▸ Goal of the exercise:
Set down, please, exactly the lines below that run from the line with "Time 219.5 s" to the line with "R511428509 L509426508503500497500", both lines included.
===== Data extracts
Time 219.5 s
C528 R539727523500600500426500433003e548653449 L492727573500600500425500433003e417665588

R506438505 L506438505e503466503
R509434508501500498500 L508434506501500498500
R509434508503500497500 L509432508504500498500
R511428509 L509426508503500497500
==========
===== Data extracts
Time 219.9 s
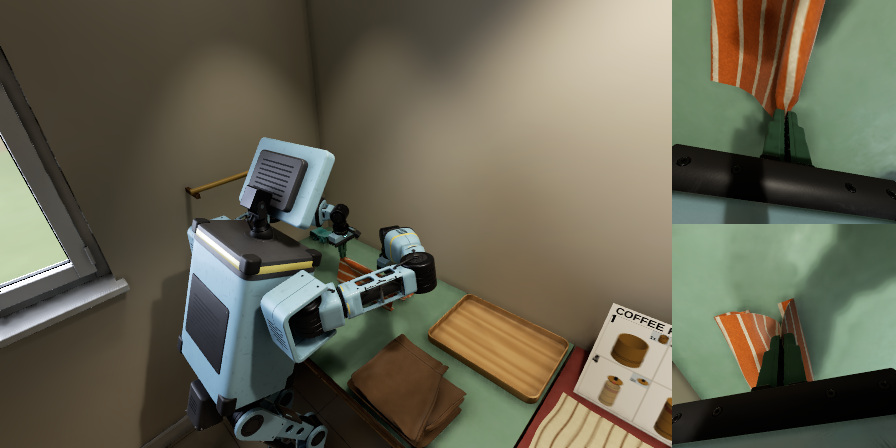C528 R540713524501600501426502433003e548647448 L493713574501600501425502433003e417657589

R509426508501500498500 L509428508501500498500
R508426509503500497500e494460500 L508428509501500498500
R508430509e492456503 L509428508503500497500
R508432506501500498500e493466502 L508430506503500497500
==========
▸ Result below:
Time 219.5 s
C528 R539727523500600500426500433003e548653449 L492727573500600500425500433003e417665588

R506438505 L506438505e503466503
R509434508501500498500 L508434506501500498500
R509434508503500497500 L509432508504500498500
R511428509 L509426508503500497500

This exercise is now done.